Cada vez mais o Judiciário é chamado a decidir sobre situações que afetam a vida de todos. A busca de uma existência mais feliz e harmônica é a razão de ser da atividade jurisdicional.
Em Penápolis temos ótimos Juízes, assim como ótimos Promotores. Pessoas com dedicação, capacidade de renúncia, entusiasmo, reflexão, estudos permanentes e trabalho excessivo! Com uma responsabilidade enorme de nos fazer acreditar em dias melhores.
Muitas pessoas olham para o fórum e pensam que a justiça é demorada, mas o termo: “demora”, referindo-se ao nosso fórum de Penápolis é usado de forma equivocada! Quando uma pessoa “demora” em fazer algo, dá uma impressão de descaso, desleixo, esquecimento!

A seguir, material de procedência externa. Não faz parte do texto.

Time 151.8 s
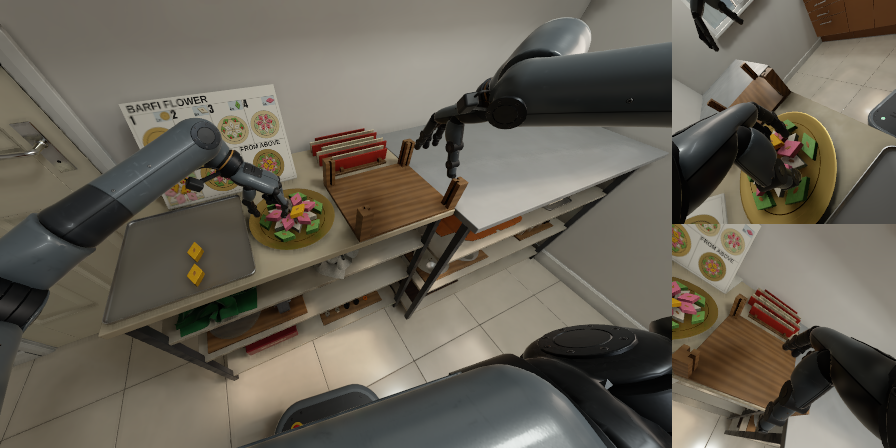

Como cidadão penapolense não aceito esses termos! Só Deus sabe o tanto que trabalham esses escreventes, oficiais de justiça, juízes, promotores, oficiais de promotoria, etc.
Fui estagiário no fórum e acompanhei de perto a rotina deles, e observei que eles podem ter mil acertos, mas caso haja um erro, alguns da sociedade apontarão o erro. Como se o ser humano fosse infalível!
Escrevo para aqueles que indagam: “O que os funcionários fazem dentro do fórum para um processo demorar tanto, sendo algumas coisas tão simples?”
Querido munícipe, caso você seja uma pessoa que afirme isso, peço que fique pelo menos um dia dentro do fórum. Esse pré-conceito com funcionalismo público não deve ser ilustrado para os nossos dedicados funcionários, que batalham para fazer a máquina judiciária de Penápolis funcionar.
Perceberá também que existe uma burocracia que deve ser respeitada em virtude da Lei, e que eles devem dar conta de milhares de processos, respeitando todos os atos, dentre eles: Organizar, preparar a capa, ler, carimbar, cadastrar, dar conta de prazos, atender o balcão, subir escadas, descer escadas, sentenciar, oficiar, pronunciar, condenar, etc...
Sendo certo, que muitos vão além do que lhes foram atribuídos quando ingressados em seus respectivos cargos.
Superada esta etapa, você perceberá que um dia de trabalho é pouco e insuficiente para atender a demanda e que o problema não está nos funcionários.
Concluindo! Parabenizo o Judiciário da Comarca de Penápolis, e sei o tanto que vocês se esforçam por nós penapolenses e os munícipes das demais cidades. Que Deus os abençoe sempre.